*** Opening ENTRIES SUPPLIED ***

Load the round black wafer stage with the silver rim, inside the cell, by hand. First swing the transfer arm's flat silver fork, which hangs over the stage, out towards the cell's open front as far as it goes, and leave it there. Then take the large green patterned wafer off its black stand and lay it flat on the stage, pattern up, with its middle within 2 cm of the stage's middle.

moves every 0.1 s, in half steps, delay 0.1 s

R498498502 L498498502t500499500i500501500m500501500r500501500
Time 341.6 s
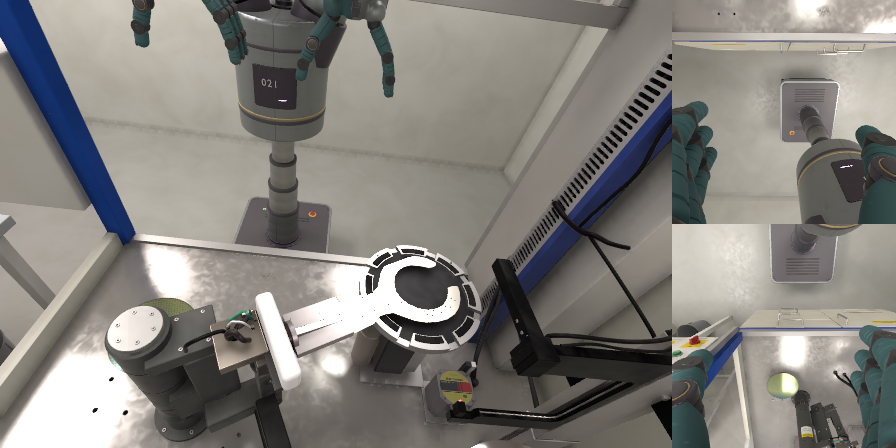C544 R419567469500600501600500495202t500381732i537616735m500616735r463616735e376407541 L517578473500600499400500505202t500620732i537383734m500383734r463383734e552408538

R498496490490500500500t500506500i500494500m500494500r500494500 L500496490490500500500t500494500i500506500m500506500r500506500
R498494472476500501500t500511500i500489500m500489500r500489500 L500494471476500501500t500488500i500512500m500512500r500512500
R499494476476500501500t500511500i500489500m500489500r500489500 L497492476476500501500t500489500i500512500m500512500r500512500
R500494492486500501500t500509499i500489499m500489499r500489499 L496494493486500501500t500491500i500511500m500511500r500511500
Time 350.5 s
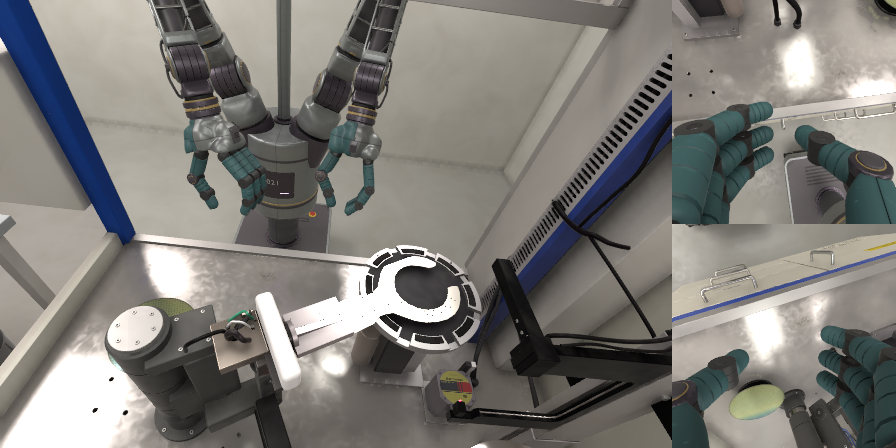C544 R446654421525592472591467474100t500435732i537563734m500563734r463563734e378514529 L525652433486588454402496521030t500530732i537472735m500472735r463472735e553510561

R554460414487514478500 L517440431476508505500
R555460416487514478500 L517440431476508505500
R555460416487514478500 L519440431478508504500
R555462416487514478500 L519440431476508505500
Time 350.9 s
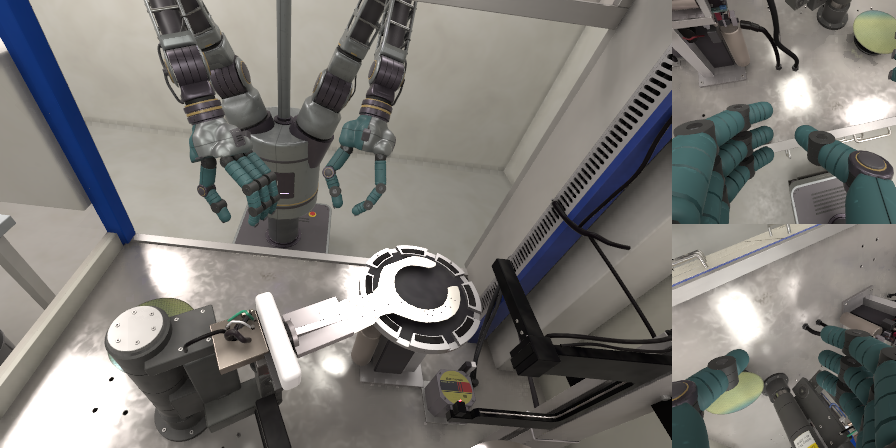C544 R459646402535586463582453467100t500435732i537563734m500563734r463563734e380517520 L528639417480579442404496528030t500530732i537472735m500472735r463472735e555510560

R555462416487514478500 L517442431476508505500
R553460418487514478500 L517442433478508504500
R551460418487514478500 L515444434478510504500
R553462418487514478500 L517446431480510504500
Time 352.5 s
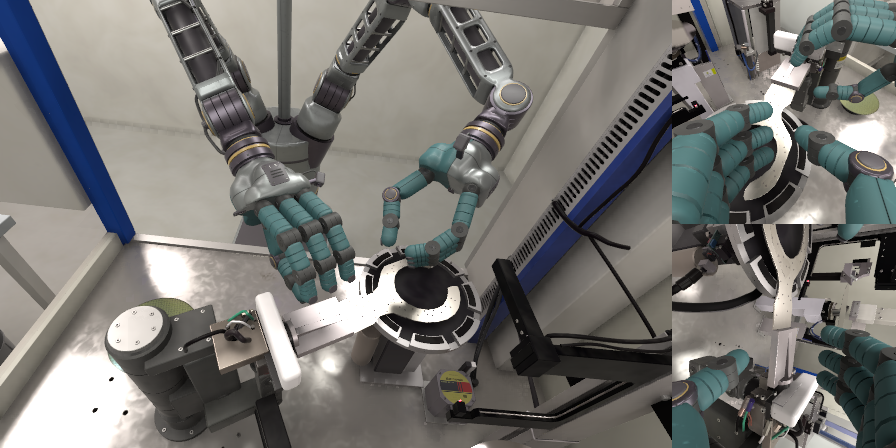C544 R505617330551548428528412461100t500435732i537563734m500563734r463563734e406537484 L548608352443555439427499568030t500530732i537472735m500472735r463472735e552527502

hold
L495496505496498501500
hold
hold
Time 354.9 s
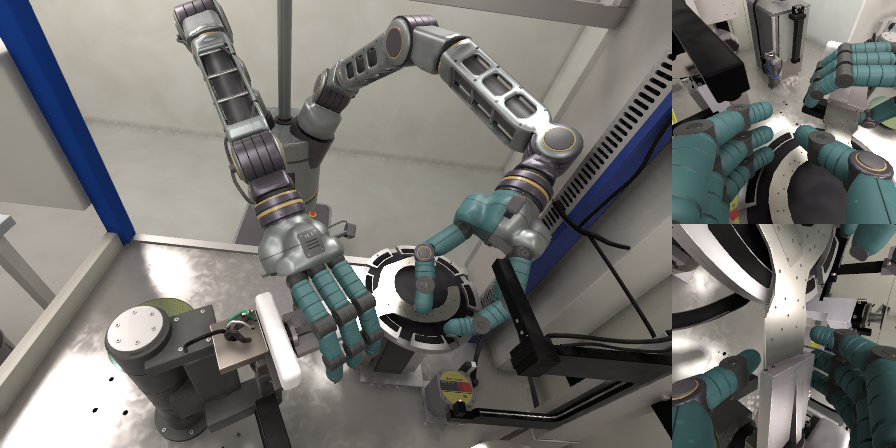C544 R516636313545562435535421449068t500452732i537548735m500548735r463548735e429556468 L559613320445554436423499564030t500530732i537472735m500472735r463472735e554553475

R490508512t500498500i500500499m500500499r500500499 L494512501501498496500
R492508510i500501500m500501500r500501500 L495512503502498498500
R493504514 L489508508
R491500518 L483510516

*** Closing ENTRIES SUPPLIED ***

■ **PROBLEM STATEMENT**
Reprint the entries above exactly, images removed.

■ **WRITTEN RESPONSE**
Load the round black wafer stage with the silver rim, inside the cell, by hand. First swing the transfer arm's flat silver fork, which hangs over the stage, out towards the cell's open front as far as it goes, and leave it there. Then take the large green patterned wafer off its black stand and lay it flat on the stage, pattern up, with its middle within 2 cm of the stage's middle.

moves every 0.1 s, in half steps, delay 0.1 s

R498498502 L498498502t500499500i500501500m500501500r500501500
Time 341.6 s
C544 R419567469500600501600500495202t500381732i537616735m500616735r463616735e376407541 L517578473500600499400500505202t500620732i537383734m500383734r463383734e552408538

R498496490490500500500t500506500i500494500m500494500r500494500 L500496490490500500500t500494500i500506500m500506500r500506500
R498494472476500501500t500511500i500489500m500489500r500489500 L500494471476500501500t500488500i500512500m500512500r500512500
R499494476476500501500t500511500i500489500m500489500r500489500 L497492476476500501500t500489500i500512500m500512500r500512500
R500494492486500501500t500509499i500489499m500489499r500489499 L496494493486500501500t500491500i500511500m500511500r500511500
Time 350.5 s
C544 R446654421525592472591467474100t500435732i537563734m500563734r463563734e378514529 L525652433486588454402496521030t500530732i537472735m500472735r463472735e553510561

R554460414487514478500 L517440431476508505500
R555460416487514478500 L517440431476508505500
R555460416487514478500 L519440431478508504500
R555462416487514478500 L519440431476508505500
Time 350.9 s
C544 R459646402535586463582453467100t500435732i537563734m500563734r463563734e380517520 L528639417480579442404496528030t500530732i537472735m500472735r463472735e555510560

R555462416487514478500 L517442431476508505500
R553460418487514478500 L517442433478508504500
R551460418487514478500 L515444434478510504500
R553462418487514478500 L517446431480510504500
Time 352.5 s
C544 R505617330551548428528412461100t500435732i537563734m500563734r463563734e406537484 L548608352443555439427499568030t500530732i537472735m500472735r463472735e552527502

hold
L495496505496498501500
hold
hold
Time 354.9 s
C544 R516636313545562435535421449068t500452732i537548735m500548735r463548735e429556468 L559613320445554436423499564030t500530732i537472735m500472735r463472735e554553475

R490508512t500498500i500500499m500500499r500500499 L494512501501498496500
R492508510i500501500m500501500r500501500 L495512503502498498500
R493504514 L489508508
R491500518 L483510516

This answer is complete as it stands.